No bro, my dude. The companies told me all these constant waves going every where is fine, it's like not a problem at all. It doesn't give you cancer or damage your cells or anything! Like bro it's fine!
Normies will reject cloud shit because they want to be MLG pro types even when they're scrubs. The other issue is that launch events would be worst than any MMO ever. Imagine having a million people wanting to play your game and having to render and stream all that at once. MMO servers can't even deal with that many people logging on let alone running the client and host side.
Gavin Kelly
Wrong.
Julian Torres
cringe and butthurt
Thomas Gomez
Google will just become Microsoft 2 until another company comes along and replaces them just as MS did with IBM in the first place. Nothing new under the sun. As for cloud services, that will never ever ever ever ever ever ever ever ever ever (ever) happen in America due to data caps. Even the most retarded ultranormie cuck consumers will not blow tons of money going over their data cap. And this problem is going to get far, far, far worse as Net Neutrality dies so you have to pay extra to get functional, let alone high-speed, internet.
The only time it could work is if the ISP offers it directly. But the ISP already does this with normal phone services (landlines, voice, text), so literally who cares because in that case Ma Bell is rebuilt and simply gouges the fuck out of everyone to the point where normies adopt meshnets so they don't have to pay $50 to watch a 30 min TV show.

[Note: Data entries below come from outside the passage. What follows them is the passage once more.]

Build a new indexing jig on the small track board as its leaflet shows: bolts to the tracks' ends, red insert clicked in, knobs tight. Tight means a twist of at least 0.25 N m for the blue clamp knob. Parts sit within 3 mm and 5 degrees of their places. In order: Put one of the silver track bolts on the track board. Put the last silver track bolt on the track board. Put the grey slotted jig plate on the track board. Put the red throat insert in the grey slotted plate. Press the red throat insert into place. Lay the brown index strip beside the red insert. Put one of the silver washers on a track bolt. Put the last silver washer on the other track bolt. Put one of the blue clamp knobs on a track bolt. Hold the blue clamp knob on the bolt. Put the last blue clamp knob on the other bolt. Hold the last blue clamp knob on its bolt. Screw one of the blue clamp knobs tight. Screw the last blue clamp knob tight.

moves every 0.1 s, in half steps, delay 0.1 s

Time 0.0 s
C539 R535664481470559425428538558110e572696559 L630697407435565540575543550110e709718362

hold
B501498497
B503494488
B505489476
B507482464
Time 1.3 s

The Internet is not free, it is a paid service. As a result of this, streaming services are unlikely to go mainstream unless a total telecom monopoly happens (which I'll admit is plausible, but it'll be AT&T not Google, and the monopoly will also drive the net itself into the ground in a way not even normies will fully accept).
Carson Hughes
People said the same thing about radio, TV, airplane ATC, your microwave and even railroad signalling. All of it is bunk. There's nothing wrong with wireless, only if it's proprietary.
Kayden Richardson
It'll be a battle of oligopolies between network and cloud providers, until one of them swallows the other, accumulates enough political power to socialize the other or until some disruptive technology comes along to fuck them both. It'll all fizzle out in the end and only nerds will remember it in a few decades. That's what always happens.
Oliver Edwards
In the end Ma Bell lives. Any company that has to use the Internet (including Amazon) is totally beholden to ISPs of which AT&T is the largest. Until now they've always counted on ISPs being completely fair and only charging for bulk data transfers, without having to worry about competing against the ISP itself. Now that NN is gone, this is no longer the case. Why should AT&T allow Google to have free webmail? They can charge a special fee for that and require Google's webmail use AT&T emails for user authentication. There is no law stopping them, and the few voices in the government against it can be quickly silenced through screeching about Russian hackers.
There is no way any software company can plausibly compete with hardware companies now. The latter can just lock out the former, who will have no option but to accept it unless they can raise the money to construct their own hardware. Google already gave up on this when their investors chose bigger Dividends instead.